Kathy Perkins, director of Pinellas County Emergency Management, briefed the Board of County Commissioners on Aug. 14 on post-2024 recovery, ongoing shelter and special-needs planning, and preparedness actions ahead of the seasonal peak. "We had our final coordination call with FEMA for their direct housing program," Perkins said, reporting that FEMA assistance has placed 277 families in direct housing and that 39 of those have transitioned to permanent solutions; the program will run through Sept. 2026.
Perkins told commissioners that outreach efforts have expanded since the storms: emergency management held 184 public events in the fiscal year and reached roughly 20,750 people, double last year’s outreach. New initiatives this year include a Hispanic outreach event with Spanish-language materials and a deaf-access event conducted with the Family Center of Deafness. The county has also distributed more than 125,000 printed hurricane guides and an additional 20,000 through a schools partnership; staff purchased 10,000 additional guides after demand exceeded supply.
Perkins described shelter planning and special-needs support: the county maintains general-population, pet-friendly and special-needs shelters and asked residents to register for transportation or medical assistance on disaster.pinellas.gov. The county’s special-needs registry and case management will continue to follow FEMA direct-housing clients with 30-day check-ins. The emergency-management office reported producing shelter task-force training, 12 shelter training sessions with roughly 445 participants, and a just-in-time shelter training video for on-call staff.

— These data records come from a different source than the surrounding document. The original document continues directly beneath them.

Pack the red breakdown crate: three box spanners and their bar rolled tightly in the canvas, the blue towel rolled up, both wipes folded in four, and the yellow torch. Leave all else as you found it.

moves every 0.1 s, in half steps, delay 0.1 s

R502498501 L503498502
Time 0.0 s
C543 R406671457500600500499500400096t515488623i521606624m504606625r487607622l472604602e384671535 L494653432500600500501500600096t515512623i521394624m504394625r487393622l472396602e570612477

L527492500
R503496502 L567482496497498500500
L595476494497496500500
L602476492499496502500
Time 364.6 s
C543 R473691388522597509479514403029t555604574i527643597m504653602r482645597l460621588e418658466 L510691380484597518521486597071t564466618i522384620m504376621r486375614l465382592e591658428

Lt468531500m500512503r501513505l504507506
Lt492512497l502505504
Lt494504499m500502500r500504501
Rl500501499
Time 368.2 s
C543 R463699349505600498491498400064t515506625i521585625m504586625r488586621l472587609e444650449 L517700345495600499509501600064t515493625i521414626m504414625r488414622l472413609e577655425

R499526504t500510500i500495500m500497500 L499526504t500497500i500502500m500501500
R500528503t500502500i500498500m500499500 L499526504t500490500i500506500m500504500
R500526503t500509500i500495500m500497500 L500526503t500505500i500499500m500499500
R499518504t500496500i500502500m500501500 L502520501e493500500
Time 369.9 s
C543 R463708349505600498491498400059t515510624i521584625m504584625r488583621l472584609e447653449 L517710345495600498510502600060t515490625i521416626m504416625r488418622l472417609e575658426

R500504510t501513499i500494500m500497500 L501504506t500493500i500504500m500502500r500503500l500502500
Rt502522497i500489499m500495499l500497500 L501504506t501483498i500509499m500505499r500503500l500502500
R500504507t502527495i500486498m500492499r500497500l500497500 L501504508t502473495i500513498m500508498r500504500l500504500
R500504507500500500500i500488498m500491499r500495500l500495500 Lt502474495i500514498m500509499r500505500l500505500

On state law and planning, Perkins flagged Senate Bill 180, which includes provisions affecting local preparedness and public information. Staff are updating county web pages and await Florida Division of Emergency Management guidance on new training requirements for elected officials, municipalities and public-works personnel; the county also plans to provide municipalities with templates for comprehensive emergency management plans. Perkins said a draft update to the county’s comprehensive emergency management plan will be provided to the Board for review by Aug. 22 and submitted to the state by Oct. 6, with adoption planned in January–February.
Perkins described new operational integrations: the county is working with Duke Energy to import outage and gauge layers, integrating utility and wastewater provider data to better track critical-facility impacts (traffic signals, hospitals, nursing homes) and exploring a real-time flood-forecasting dashboard. She noted recent severe-weather events this summer, including a tornado and a localized strong wind event the National Weather Service called a “gustnado.”
Commissioners asked how to increase resident registration for Alert Pinellas and Ready Pinellas; Perkins urged the board to promote Alert Pinellas and the Ready Pinellas app and noted that the county issued 171 Alert Pinellas notifications last year. She reiterated that shelters and public transportation are available for residents who cannot stay with friends or family during an evacuation.
Ending: Perkins said the county will continue mitigation expos, targeted outreach to mobile-home communities and work with municipalities to improve regional preparedness; no formal policy decisions were made at the Aug. 14 work session.